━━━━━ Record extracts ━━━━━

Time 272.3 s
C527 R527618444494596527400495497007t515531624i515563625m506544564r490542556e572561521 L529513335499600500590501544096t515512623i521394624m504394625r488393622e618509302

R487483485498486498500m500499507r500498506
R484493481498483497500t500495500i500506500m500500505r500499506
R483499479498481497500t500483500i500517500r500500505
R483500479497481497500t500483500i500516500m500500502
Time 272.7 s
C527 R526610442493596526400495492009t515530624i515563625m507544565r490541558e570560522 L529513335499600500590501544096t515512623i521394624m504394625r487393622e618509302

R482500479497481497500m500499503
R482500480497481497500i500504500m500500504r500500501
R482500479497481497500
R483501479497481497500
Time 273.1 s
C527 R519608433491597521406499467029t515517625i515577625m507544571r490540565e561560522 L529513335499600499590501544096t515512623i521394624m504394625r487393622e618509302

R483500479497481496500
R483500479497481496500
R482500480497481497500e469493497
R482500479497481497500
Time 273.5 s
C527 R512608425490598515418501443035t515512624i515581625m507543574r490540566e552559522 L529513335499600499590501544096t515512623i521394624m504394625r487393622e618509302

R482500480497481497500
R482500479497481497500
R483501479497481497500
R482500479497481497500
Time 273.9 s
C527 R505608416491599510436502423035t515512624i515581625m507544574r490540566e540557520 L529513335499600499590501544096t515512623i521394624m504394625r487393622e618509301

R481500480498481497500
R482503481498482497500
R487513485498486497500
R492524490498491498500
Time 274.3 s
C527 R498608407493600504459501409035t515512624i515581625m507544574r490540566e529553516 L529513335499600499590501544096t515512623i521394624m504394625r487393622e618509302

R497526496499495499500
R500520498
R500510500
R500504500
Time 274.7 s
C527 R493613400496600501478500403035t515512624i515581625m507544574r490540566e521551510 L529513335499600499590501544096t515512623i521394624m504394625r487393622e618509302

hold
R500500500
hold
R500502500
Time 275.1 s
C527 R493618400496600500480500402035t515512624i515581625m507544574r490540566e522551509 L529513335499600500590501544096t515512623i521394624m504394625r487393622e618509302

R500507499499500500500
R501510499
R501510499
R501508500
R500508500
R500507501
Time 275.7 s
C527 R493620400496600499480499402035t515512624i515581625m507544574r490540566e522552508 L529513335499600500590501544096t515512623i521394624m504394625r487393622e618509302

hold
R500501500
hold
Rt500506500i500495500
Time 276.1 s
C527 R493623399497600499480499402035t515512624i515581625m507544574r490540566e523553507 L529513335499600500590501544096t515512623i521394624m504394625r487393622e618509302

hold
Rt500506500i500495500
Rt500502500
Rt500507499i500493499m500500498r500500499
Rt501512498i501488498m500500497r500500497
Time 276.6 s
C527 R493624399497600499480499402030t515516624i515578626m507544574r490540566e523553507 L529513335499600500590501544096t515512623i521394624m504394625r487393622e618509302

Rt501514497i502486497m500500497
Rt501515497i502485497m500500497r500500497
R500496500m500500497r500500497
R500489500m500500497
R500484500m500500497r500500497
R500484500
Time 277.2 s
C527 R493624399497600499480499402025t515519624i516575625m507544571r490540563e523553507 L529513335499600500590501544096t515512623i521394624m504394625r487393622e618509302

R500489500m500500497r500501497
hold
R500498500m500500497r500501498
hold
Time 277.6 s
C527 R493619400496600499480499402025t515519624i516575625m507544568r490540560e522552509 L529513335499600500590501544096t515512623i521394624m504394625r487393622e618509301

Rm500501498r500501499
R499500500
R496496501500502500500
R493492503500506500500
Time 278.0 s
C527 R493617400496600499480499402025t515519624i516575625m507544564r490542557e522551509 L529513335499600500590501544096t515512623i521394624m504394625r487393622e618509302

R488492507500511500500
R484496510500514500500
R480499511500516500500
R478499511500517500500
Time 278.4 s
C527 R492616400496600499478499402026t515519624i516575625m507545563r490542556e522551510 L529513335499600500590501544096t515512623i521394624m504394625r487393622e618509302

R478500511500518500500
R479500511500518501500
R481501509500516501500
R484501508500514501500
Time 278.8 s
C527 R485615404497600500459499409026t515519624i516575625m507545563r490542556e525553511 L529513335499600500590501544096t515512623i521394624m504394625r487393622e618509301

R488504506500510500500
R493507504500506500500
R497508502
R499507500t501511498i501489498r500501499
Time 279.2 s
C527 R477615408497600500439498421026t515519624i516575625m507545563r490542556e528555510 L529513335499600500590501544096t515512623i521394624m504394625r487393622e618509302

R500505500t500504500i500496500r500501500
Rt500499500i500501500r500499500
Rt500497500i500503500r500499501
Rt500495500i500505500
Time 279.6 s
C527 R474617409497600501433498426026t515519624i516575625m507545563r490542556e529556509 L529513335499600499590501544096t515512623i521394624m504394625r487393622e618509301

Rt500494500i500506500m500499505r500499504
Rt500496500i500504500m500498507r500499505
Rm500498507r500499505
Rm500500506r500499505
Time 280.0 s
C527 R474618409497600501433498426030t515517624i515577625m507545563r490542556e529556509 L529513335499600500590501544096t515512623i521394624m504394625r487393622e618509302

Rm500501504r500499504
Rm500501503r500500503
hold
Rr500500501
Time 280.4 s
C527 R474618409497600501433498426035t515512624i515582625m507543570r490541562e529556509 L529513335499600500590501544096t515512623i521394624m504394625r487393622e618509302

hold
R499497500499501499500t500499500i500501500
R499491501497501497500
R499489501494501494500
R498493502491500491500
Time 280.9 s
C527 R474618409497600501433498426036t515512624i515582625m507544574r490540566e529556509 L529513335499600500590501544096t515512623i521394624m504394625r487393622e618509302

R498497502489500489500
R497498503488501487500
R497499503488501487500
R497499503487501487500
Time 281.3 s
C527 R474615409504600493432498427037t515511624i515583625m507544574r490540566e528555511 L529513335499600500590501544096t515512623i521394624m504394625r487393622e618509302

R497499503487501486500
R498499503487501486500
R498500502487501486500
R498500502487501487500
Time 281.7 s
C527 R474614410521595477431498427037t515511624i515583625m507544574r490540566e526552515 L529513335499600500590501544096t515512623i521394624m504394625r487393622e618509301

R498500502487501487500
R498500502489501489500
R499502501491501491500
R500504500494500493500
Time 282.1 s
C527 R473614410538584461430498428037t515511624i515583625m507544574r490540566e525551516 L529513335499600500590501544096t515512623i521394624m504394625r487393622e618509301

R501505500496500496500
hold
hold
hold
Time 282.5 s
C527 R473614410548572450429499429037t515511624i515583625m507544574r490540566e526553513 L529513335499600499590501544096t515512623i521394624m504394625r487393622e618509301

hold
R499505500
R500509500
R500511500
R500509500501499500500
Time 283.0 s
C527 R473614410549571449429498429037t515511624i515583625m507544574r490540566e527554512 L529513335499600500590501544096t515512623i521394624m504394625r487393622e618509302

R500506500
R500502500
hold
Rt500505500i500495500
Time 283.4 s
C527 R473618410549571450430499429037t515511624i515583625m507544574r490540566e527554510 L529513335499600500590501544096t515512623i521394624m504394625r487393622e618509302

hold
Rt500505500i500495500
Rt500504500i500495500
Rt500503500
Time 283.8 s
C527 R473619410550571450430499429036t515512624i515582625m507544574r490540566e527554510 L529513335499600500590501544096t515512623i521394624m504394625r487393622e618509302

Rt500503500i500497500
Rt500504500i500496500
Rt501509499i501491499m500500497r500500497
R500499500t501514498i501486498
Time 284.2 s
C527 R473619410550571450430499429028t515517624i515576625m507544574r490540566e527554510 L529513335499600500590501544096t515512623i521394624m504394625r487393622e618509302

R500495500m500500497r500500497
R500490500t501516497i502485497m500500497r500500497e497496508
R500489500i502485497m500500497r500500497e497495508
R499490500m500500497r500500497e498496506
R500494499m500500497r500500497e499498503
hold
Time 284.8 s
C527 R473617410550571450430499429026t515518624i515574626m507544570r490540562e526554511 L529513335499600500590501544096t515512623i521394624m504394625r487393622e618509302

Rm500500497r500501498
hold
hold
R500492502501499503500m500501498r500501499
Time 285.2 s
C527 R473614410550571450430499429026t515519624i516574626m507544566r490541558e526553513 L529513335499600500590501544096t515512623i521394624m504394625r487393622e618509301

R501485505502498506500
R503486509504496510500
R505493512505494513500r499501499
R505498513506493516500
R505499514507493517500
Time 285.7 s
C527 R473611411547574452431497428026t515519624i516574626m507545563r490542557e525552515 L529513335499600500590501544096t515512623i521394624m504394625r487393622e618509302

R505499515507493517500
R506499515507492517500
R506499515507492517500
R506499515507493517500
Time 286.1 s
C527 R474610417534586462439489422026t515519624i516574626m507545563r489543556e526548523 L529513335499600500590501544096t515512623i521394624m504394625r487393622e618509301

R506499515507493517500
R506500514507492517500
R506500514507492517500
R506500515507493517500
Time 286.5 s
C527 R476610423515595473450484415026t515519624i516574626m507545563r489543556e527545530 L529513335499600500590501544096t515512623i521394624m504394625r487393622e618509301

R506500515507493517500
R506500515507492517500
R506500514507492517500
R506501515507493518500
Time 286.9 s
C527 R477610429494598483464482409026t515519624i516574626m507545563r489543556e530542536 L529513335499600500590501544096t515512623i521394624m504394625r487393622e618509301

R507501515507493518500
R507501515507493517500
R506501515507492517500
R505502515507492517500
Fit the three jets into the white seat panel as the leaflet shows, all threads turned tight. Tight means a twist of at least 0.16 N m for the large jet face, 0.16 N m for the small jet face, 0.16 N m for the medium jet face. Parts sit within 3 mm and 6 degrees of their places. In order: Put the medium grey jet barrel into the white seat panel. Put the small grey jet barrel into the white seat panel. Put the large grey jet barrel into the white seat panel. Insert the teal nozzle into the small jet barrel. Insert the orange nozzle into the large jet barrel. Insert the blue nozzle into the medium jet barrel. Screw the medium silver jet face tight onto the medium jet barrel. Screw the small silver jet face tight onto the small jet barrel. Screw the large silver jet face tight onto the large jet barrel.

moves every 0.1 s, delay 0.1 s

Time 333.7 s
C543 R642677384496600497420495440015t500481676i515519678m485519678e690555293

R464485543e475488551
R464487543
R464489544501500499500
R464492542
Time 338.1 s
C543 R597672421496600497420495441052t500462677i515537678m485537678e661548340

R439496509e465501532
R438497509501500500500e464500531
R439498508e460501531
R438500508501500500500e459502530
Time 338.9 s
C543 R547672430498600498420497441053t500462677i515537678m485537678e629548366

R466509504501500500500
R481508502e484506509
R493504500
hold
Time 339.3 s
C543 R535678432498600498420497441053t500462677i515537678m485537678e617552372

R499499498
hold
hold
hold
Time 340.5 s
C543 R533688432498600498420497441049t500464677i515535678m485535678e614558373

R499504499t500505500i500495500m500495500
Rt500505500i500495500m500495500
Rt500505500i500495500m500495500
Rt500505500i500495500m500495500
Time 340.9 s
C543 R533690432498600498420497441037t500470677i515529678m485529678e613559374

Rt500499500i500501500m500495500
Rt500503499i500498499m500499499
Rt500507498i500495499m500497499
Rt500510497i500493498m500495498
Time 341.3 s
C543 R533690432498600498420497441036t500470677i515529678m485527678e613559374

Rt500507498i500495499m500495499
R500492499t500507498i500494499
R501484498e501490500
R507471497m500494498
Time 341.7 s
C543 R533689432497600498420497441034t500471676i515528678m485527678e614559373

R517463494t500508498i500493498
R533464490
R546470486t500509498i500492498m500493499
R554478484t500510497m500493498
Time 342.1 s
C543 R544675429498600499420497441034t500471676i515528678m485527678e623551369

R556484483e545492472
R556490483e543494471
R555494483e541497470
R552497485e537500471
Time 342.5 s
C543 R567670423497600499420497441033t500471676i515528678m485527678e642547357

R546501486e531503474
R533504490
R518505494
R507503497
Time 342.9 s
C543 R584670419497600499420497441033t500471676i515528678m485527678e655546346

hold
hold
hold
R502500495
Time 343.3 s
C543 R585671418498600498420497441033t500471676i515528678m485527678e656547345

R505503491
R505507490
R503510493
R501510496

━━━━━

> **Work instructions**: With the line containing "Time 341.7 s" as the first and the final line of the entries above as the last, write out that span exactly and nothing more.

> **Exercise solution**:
Time 341.7 s
C543 R533689432497600498420497441034t500471676i515528678m485527678e614559373

R517463494t500508498i500493498
R533464490
R546470486t500509498i500492498m500493499
R554478484t500510497m500493498
Time 342.1 s
C543 R544675429498600499420497441034t500471676i515528678m485527678e623551369

R556484483e545492472
R556490483e543494471
R555494483e541497470
R552497485e537500471
Time 342.5 s
C543 R567670423497600499420497441033t500471676i515528678m485527678e642547357

R546501486e531503474
R533504490
R518505494
R507503497
Time 342.9 s
C543 R584670419497600499420497441033t500471676i515528678m485527678e655546346

hold
hold
hold
R502500495
Time 343.3 s
C543 R585671418498600498420497441033t500471676i515528678m485527678e656547345

R505503491
R505507490
R503510493
R501510496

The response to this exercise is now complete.